Dual blockade of the renin-angiotensin-aldosterone system (RAAS)
Dual blockade (e.g., adding an ACE inhibitor to an angiotensin II receptor antagonist) should be limited to isolated cases with close monitoring of blood pressure, renal function, and electrolytes. In patients with established atherosclerotic vascular disease, heart failure, or diabetes with end-organ damage, dual blockade of the RAAS has been reported in several studies to be associated with a higher incidence of hypotension, syncope, hyperkalemia, and worsening renal function (including acute renal failure) compared with the use of a single RAAS-acting agent. Enalapril should not be used with aliskiren in patients with diabetes mellitus or renal impairment (GFR < 60 mL/min/1.73 m2) (see sections 4.3 and 4.4).
Gold preparations
Nitritoid reactions (symptoms including facial swelling, nausea, vomiting and hypotension) have been reported rarely in patients treated with injectable gold (sodium aurothiomalate) and concomitant ACE inhibitors, including enalapril.
mTOR inhibitors
Concomitant use with mTOR inhibitors (such as temsirolimus, sirolimus, everolimus) may increase the risk of angioedema (see section "Special warnings and precautions for use").
Neprilysin inhibitors
Concomitant use with neprilysin inhibitors (e.g. sacubitril) may increase the risk of angioedema (see sections 4.4 and 4.5).
Sympathomimetics
Sympathomimetics may reduce the antihypertensive effects of ACE inhibitors.
Alcohol
Acetylsalicylic acid, thrombolytics and β-blockers
Enalapril can be safely used concomitantly with acetylsalicylic acid (in cardiological doses), thrombolytics, and β-blockers.
Application features
Symptomatic hypotension
Symptomatic hypotension has been observed rarely in patients with uncomplicated hypertension. In hypertensive patients receiving enalapril, symptomatic hypotension is more likely to occur in patients with hypovolemia, such as those who are volume-depleted by diuretic therapy, salt restriction, hemodialysis, or in patients with diarrhea or vomiting (see Interactions and Adverse Reactions). Symptomatic hypotension has also been observed in patients with heart failure, with or without renal insufficiency. Symptomatic hypotension has been observed more frequently in patients with more severe heart failure, who are receiving higher doses of loop diuretics, who have hyponatremia, or who have impaired renal function. In such patients, treatment with enalapril should be initiated under medical supervision. When changing the dose of Enalapril and/or diuretic, special care should be taken. Similarly, patients with ischemic heart disease and cerebrovascular disease should be monitored, in whom an excessive decrease in blood pressure could lead to myocardial infarction or stroke.
If hypotension develops, the patient should be placed in a horizontal position and, if necessary, intravenous saline should be administered. Transient hypotension while taking Enalapril is not a contraindication for further administration, which can usually be continued without complications after normalization of blood pressure by restoring fluid volume.
In some patients with heart failure with normal or low blood pressure, enalapril may further reduce blood pressure. This reaction to the drug is expected and is usually not a reason to stop treatment. If hypotension becomes resistant to treatment, the dose should be reduced and/or the diuretic and/or enalapril should be discontinued.
Aortic or mitral stenosis/hypertrophic cardiomyopathy
As with all vasodilators, ACE inhibitors should be used with caution in patients with left ventricular outflow tract obstruction and outflow tract obstruction; they should be avoided in cardiogenic shock and hemodynamically significant obstruction.
Kidney dysfunction
In patients with renal impairment (creatinine clearance < 80 ml/min), the initial dose of enalapril should be titrated according to creatinine clearance (see section 4.2) and then adjusted according to response to treatment. Regular monitoring of potassium and creatinine levels is standard medical practice in such patients.
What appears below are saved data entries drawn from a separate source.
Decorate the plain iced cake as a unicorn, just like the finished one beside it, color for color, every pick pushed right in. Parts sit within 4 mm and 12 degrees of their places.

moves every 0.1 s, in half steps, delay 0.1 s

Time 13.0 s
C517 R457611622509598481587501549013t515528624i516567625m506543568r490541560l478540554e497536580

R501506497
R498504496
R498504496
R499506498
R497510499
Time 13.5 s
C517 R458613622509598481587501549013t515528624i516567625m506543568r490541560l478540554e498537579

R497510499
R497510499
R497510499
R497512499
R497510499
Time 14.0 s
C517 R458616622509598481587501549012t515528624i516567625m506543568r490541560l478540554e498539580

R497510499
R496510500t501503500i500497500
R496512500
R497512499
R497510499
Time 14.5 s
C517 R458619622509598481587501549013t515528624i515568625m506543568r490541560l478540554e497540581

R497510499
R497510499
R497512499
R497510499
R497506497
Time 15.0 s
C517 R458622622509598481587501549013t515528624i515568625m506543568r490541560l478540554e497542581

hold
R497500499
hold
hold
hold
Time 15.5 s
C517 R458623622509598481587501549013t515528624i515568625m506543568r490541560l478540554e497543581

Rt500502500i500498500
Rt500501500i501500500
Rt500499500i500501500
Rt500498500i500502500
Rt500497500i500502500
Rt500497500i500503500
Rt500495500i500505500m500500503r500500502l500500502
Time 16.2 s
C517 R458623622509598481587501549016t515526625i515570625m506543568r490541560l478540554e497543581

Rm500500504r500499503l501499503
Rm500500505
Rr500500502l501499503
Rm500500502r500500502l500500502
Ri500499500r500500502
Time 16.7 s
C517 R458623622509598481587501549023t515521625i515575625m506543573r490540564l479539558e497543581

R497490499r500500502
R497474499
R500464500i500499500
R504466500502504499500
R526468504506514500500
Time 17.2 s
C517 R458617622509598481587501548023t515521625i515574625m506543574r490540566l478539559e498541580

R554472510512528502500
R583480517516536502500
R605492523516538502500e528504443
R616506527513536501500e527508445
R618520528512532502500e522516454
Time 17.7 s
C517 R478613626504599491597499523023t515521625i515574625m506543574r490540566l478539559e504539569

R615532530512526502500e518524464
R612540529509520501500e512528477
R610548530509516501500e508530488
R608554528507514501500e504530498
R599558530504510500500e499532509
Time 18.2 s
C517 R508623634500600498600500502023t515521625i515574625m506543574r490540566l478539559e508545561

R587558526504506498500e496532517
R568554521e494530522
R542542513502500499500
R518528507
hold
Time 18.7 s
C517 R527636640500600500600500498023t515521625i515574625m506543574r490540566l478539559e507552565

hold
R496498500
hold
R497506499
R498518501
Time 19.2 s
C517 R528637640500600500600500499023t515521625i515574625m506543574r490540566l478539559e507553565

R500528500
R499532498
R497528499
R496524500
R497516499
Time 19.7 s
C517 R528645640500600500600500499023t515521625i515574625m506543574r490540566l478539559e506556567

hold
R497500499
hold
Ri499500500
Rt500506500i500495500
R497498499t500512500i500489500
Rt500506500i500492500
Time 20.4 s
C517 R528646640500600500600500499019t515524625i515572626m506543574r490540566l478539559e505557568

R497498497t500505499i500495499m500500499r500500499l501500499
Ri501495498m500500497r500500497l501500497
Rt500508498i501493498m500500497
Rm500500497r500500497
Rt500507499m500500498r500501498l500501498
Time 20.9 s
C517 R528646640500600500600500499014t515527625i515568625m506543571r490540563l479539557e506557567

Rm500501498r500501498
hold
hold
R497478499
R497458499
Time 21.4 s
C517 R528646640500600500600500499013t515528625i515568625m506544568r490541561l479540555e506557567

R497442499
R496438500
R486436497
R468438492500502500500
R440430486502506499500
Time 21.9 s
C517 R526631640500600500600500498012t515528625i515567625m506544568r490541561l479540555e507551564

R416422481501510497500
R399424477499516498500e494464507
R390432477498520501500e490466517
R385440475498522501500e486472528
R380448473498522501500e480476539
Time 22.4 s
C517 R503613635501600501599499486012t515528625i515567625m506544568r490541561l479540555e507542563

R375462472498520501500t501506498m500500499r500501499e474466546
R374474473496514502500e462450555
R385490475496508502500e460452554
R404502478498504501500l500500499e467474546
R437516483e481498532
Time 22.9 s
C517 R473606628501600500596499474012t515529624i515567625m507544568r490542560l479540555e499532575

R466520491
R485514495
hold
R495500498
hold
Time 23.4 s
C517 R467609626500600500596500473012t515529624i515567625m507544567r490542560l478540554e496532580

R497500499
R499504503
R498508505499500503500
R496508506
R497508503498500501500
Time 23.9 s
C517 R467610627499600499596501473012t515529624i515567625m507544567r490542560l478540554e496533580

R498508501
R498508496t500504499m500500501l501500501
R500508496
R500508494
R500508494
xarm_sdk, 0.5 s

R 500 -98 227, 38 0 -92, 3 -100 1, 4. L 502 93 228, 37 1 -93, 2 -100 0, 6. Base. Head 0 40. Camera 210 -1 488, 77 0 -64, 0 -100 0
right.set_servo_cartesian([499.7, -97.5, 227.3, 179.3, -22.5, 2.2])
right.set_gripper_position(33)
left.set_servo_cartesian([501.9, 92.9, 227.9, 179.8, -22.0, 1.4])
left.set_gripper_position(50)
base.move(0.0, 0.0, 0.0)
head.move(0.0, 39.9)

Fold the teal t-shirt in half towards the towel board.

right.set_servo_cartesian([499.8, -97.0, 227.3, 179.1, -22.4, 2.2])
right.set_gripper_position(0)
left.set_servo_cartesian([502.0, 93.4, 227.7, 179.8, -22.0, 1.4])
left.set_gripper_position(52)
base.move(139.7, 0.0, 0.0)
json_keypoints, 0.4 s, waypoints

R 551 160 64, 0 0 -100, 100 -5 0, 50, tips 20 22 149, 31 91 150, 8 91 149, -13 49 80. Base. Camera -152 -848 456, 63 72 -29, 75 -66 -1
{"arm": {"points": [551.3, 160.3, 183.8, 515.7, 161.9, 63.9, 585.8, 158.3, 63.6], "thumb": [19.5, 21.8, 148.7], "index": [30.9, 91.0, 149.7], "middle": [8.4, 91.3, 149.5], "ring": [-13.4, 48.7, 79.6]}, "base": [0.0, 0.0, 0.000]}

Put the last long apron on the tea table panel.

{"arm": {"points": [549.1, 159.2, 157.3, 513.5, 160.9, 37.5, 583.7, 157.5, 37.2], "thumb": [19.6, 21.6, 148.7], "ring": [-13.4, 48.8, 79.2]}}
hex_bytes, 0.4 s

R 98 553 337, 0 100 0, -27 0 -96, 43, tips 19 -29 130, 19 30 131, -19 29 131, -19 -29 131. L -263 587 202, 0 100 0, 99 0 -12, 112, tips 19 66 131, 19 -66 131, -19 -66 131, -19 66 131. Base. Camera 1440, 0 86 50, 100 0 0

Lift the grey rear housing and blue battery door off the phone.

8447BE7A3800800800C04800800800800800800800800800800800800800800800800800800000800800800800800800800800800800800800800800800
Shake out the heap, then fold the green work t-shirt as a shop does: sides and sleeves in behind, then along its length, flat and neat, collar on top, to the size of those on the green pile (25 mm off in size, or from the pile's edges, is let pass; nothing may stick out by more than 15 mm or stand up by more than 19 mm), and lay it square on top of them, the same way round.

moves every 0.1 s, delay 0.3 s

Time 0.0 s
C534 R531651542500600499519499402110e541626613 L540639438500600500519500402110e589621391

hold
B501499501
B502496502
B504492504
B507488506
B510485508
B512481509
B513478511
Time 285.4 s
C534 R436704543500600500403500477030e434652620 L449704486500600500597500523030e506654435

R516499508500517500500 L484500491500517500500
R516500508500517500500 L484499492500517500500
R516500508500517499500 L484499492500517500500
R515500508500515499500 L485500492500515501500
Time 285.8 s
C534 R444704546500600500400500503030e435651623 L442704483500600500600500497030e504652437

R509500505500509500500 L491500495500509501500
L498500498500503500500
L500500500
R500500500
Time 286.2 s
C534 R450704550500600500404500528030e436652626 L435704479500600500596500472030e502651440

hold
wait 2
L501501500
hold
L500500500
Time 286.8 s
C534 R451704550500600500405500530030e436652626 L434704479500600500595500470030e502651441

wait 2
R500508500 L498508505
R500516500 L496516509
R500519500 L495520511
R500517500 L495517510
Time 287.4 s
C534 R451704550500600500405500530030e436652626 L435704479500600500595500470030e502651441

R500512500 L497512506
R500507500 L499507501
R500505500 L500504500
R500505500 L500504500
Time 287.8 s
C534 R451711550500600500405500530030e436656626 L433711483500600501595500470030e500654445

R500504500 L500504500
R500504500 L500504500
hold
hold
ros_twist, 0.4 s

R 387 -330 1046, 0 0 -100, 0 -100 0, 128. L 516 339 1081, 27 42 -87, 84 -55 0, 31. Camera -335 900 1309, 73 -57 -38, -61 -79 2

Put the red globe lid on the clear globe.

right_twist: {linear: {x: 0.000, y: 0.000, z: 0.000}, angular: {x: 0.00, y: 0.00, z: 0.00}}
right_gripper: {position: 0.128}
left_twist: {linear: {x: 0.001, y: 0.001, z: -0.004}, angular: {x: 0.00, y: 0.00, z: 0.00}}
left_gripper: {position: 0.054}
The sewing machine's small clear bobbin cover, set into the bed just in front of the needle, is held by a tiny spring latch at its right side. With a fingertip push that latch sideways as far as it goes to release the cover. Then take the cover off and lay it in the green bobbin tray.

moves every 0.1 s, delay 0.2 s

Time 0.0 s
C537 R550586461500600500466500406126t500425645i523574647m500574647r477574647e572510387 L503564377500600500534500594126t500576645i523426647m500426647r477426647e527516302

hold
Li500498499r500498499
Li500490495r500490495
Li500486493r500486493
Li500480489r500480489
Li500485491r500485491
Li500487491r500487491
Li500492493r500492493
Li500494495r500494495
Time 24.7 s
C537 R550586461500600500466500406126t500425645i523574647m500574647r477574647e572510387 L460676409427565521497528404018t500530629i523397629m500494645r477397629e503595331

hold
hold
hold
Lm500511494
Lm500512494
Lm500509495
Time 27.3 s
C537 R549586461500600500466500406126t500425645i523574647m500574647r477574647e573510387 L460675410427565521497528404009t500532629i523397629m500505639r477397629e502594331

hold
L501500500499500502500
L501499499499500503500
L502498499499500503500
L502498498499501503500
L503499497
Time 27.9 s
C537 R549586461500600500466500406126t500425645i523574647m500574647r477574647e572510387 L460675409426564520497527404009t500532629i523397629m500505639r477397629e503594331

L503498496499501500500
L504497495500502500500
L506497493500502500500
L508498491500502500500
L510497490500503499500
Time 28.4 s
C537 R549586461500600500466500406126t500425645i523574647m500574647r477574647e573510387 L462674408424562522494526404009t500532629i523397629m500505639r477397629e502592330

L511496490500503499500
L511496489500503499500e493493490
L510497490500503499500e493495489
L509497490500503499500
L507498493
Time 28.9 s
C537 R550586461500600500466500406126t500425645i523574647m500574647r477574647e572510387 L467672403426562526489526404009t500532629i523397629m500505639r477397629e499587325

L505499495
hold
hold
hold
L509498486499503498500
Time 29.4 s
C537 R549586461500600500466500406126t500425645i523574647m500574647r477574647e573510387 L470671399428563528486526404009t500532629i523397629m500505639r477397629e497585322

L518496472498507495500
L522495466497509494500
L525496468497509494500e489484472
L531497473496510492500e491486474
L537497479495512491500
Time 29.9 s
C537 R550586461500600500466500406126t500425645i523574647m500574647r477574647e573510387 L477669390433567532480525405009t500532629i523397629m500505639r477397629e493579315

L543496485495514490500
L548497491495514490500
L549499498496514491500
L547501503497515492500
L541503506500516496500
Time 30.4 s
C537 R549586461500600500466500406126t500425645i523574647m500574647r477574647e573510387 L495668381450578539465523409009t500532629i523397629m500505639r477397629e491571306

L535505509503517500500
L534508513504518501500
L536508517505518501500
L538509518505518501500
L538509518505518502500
Renal impairment has been reported in association with enalapril, predominantly in patients with severe heart failure or renal disease, including renal artery stenosis. Renal impairment associated with enalapril therapy is usually reversible with prompt recognition and appropriate treatment.
In some hypertensive patients with no known pre-existing renal disease, enalapril in combination with diuretics has caused, usually minor and transient, increases in blood urea and serum creatinine. In such cases, dose reduction and/or discontinuation of the diuretic may be necessary. This situation increases the likelihood of pre-existing renal artery stenosis (see section 4.4 Renovascular hypertension).
Renovascular hypertension
There is an increased risk of hypotension and renal failure when patients with bilateral renal artery stenosis or stenosis of the artery to a single functioning kidney are treated with ACE inhibitors. Loss of renal function may occur with minimal changes in serum creatinine. In such patients, treatment should be initiated at low doses under close medical supervision with careful titration and monitoring of renal function.
Kidney transplantation
There is no experience with the use of enalapril in patients who have recently undergone kidney transplantation. Therefore, treatment with enalapril is not recommended in these patients.
Liver failure
Rarely, ACE inhibitors have been associated with a syndrome that begins with cholestatic jaundice or hepatitis and progresses to fulminant hepatic necrosis and (sometimes) fatal outcome. The mechanism of this syndrome remains unclear. Patients taking ACE inhibitors who develop jaundice or marked elevations of liver enzymes should discontinue the ACE inhibitor and receive appropriate medical attention.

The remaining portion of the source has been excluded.